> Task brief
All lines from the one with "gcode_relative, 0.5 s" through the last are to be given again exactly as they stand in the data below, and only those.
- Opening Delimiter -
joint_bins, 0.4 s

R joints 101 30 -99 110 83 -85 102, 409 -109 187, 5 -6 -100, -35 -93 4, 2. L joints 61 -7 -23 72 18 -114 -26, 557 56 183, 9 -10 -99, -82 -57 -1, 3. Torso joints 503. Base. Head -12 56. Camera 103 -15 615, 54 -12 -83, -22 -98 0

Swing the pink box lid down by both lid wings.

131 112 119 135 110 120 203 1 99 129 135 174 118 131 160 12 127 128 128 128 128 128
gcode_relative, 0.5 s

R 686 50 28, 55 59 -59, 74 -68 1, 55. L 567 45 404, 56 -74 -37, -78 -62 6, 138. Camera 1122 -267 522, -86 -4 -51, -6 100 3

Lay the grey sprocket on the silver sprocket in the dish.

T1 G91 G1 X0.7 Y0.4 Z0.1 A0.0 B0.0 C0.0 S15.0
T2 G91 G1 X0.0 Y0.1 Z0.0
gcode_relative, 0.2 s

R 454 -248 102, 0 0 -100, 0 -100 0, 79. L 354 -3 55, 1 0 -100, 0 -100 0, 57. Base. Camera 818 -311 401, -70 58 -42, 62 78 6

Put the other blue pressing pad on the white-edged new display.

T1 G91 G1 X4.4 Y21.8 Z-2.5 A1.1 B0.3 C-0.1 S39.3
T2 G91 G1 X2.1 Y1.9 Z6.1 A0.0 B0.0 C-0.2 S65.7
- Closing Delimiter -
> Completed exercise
gcode_relative, 0.5 s

R 686 50 28, 55 59 -59, 74 -68 1, 55. L 567 45 404, 56 -74 -37, -78 -62 6, 138. Camera 1122 -267 522, -86 -4 -51, -6 100 3

Lay the grey sprocket on the silver sprocket in the dish.

T1 G91 G1 X0.7 Y0.4 Z0.1 A0.0 B0.0 C0.0 S15.0
T2 G91 G1 X0.0 Y0.1 Z0.0
gcode_relative, 0.2 s

R 454 -248 102, 0 0 -100, 0 -100 0, 79. L 354 -3 55, 1 0 -100, 0 -100 0, 57. Base. Camera 818 -311 401, -70 58 -42, 62 78 6

Put the other blue pressing pad on the white-edged new display.

T1 G91 G1 X4.4 Y21.8 Z-2.5 A1.1 B0.3 C-0.1 S39.3
T2 G91 G1 X2.1 Y1.9 Z6.1 A0.0 B0.0 C-0.2 S65.7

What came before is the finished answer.